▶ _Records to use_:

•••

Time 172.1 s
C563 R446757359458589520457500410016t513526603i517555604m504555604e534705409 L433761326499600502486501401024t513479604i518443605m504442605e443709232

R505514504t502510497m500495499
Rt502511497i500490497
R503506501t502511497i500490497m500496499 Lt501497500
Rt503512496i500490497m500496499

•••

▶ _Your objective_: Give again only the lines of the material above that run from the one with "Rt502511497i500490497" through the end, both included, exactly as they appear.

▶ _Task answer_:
Rt502511497i500490497
R503506501t502511497i500490497m500496499 Lt501497500
Rt503512496i500490497m500496499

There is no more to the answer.